In the attorney general race, Democrat Kris Mayes, who was a registered Republican until 2019, cast her contest as one of high stakes and national import. At an election night celebration, she told a crowd of supporters that Republicans would “dismantle our democracy.” A week later, she held a slight lead in the race, but it remained too close to call.

Her opponent, 31-year-old first-time candidate Hamadeh, made baseless allegations of election malfeasance one of his campaign’s central issues. He has repeatedly promised to pursue criminal charges against “those who worked to rob President Trump in the rigged 2020 election.” In one social media post, he vowed “a day of reckoning” and added an image of handcuffs. With votes still being counted, Hamadeh urged supporters to “FIGHT LIKE HELL,” a Trump rallying cry in 2020.

So far, few of the candidates’ backers have appeared willing to fight — at least not in the aggressive, militaristic manner groups displayed following Trump’s loss.

Outside of Maricopa County’s ballot tabulation center, the site of raucous protests in 2020, small crowds of conservatives gathered in recent days. On the first occasion, they numbered near 100. On the second, their ranks had dwindled to a couple dozen.

The mood was subdued, and the protests peaceful. Sheriff’s deputies outnumbered attendees, and a drone buzzed overhead. People prayed or waved signs, alternately urging workers to “count the votes” and alleging that Democrats were corrupt.

Carol Gairing, 67, was one of a few people who attended both events, making the 45-minute drive from her home in Chandler twice in three days.
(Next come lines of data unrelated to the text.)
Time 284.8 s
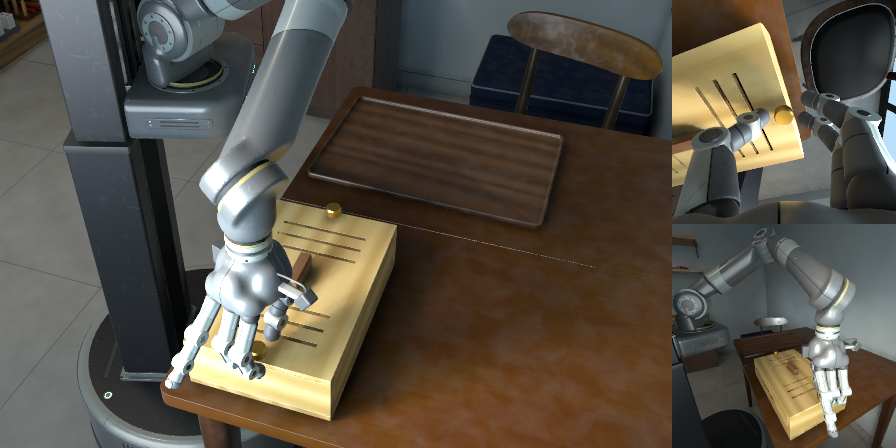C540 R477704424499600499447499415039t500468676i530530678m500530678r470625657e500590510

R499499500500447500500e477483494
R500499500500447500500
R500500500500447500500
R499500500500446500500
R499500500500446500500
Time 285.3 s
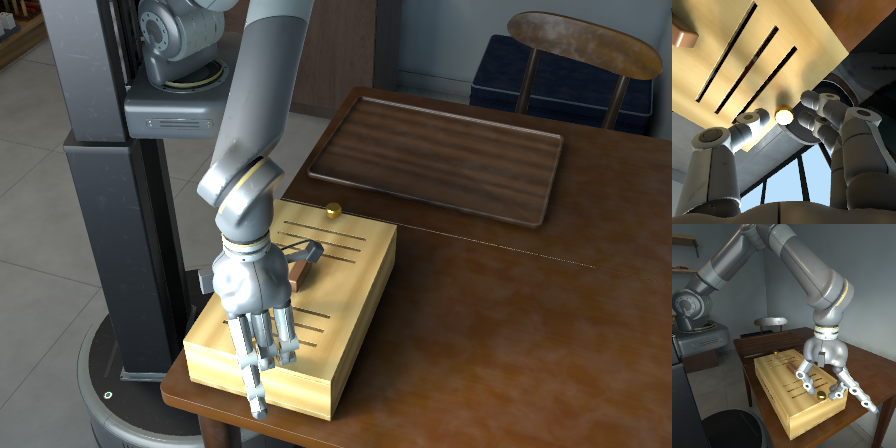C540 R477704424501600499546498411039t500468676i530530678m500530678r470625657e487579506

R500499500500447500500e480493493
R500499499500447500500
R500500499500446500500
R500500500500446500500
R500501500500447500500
On Monday, she held a Kari Lake sign and said she wasn’t sure “if anything nefarious is happening,” but that she just wanted “the truth to be revealed.”
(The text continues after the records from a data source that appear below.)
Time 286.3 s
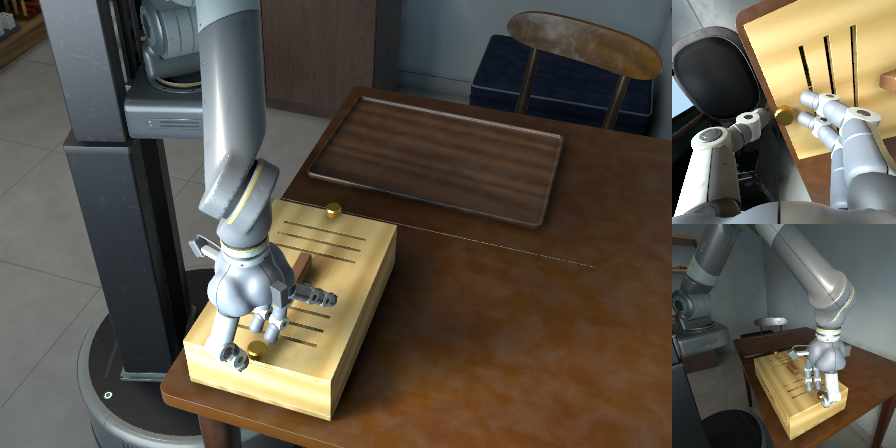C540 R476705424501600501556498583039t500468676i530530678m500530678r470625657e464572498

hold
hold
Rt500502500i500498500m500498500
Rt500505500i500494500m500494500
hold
“We’re not a rowdy group,” Gairing said, adding that she’d “like to see a recount” in the Lake race, but wasn’t hopeful about legal challenges.
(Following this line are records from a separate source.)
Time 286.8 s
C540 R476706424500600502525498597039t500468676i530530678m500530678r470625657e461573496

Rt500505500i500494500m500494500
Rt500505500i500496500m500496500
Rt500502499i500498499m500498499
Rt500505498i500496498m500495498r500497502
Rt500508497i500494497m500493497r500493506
“I’m not sure I trust that the courts are going to be in our favor,” she said.

The next day, at Hobbs’ victory party inside a small, Latina-owned business in downtown Phoenix, the mood — and the outlook on the country’s future — was decidedly different.

Gov. Doug Ducey (R) had just called to congratulate her, beginning an orderly transition of power. When Hobbs took the mic, she faced the same throng of television cameras that spent much of the past year following Lake, and she warned that attacks on democracy would continue.

“It is on all of us to continue to defend it,” she said.

Michele Newcomb, a 64-year-old Phoenix resident, watched from the crowd. She had been dismayed by her state’s open grapple with basic democratic traditions, and the unexpected win gave her hope.

“I support democracy,” she said, tears in her eyes.

Hobbs left the stage accompanied by a state police detail that is now responsible for her protection. She is expected to be sworn into office on Jan. 2.

Isaac Stanley-Becker and Hannah Knowles contributed to this report.